After the virtual environment is created, ensure that it is activated, following the activation steps of the virtual environment tool you are using. Likely:

```
cd venv
cd bin
source activate
cd ../../
```

After your virtual environment has been created and activated, you can install all the requirements found in the requirements.txt file by running this command in the root of this repos directory in your terminal:

```
pip install -r requirements.txt
```

## Step 3:

Now that all the requirements have been successfully installed in your virtual environment we can begin configuring environment variables.
You will first need to create a .env file in the root of this repo. Within the .env file you just created you will need to configure the .env to contain:

```
profile_name=<AWS_CLI_PROFILE_NAME>
aws_access_key_id=<AWS_ACCESS_KEY_ID>
aws_secret_access_key=<AWS_SECRET_ACCESS_KEY>
region_name=<AWS_REGION>
database_name=<ATHENA_DATABASE_NAME>
s3_staging_dir=<S3_STAGING_DIRECTORY_BUCKET_PATH> example -> s3://sample-bucket/
```

Please ensure that your AWS CLI Profile has access to Amazon Bedrock!

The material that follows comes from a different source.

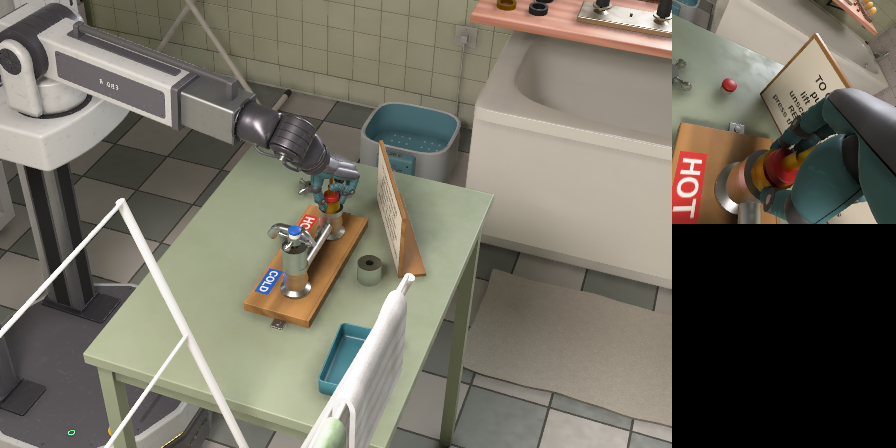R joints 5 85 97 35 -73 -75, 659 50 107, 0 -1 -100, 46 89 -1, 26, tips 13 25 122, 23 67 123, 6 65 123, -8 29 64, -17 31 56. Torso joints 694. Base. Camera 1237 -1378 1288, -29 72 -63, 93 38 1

Depending on the region and model that you are planning to use Amazon Bedrock in, you may need to reconfigure lines 19-25 in the amazon_athena_bedrock_query.py file:

```
llm = Bedrock(
credentials_profile_name=os.getenv("profile_name"),
model_id="amazon.titan-text-express-v1",
endpoint_url="https://bedrock-runtime.us-east-1.amazonaws.com",
region_name="us-east-1",
verbose=True
)
```

# Step 4

If you would like to use this repo with the sample data, you will need to upload the two sample data files found in the sample data directory as two individual tables to your Amazon Athena Database.

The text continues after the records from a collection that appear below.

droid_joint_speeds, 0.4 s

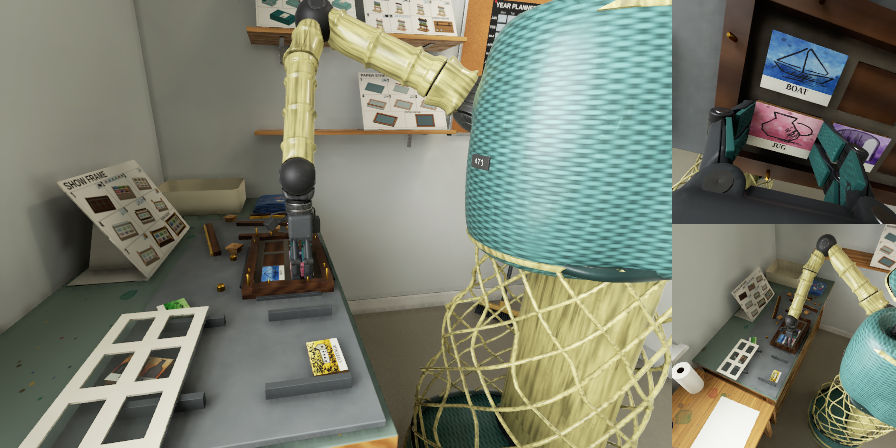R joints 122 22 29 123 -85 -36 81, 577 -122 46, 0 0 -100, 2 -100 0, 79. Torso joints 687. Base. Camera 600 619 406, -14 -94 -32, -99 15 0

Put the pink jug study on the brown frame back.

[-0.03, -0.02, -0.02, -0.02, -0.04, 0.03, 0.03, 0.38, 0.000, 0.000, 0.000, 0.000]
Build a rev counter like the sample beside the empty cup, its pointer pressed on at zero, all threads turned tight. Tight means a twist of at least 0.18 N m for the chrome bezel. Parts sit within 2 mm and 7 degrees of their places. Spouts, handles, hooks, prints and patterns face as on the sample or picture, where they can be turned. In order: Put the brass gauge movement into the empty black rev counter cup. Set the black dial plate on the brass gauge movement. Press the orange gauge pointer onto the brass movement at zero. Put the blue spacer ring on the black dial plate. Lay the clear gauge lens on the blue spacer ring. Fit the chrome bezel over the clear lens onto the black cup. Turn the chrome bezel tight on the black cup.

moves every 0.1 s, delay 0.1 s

If you preferred to use your own database/tables in your Amazon Athena database, I would highly recommend reviewing the moma_examples.yaml file in the SampleData directory to see how prompts are constructed for this sample application and spend the time creating 5 - 10 prompts that resemble your dataset more closely.

# Step 5

At this point the application should be ready to go. To start up the application with its basic frontend you simply need to run the following command in your terminal while in the root of the repositories' directory:

```
streamlit run app.py
```

As soon as the application is up and running in your browser of choice you can begin asking natural language questions against your Amazon Athena Database.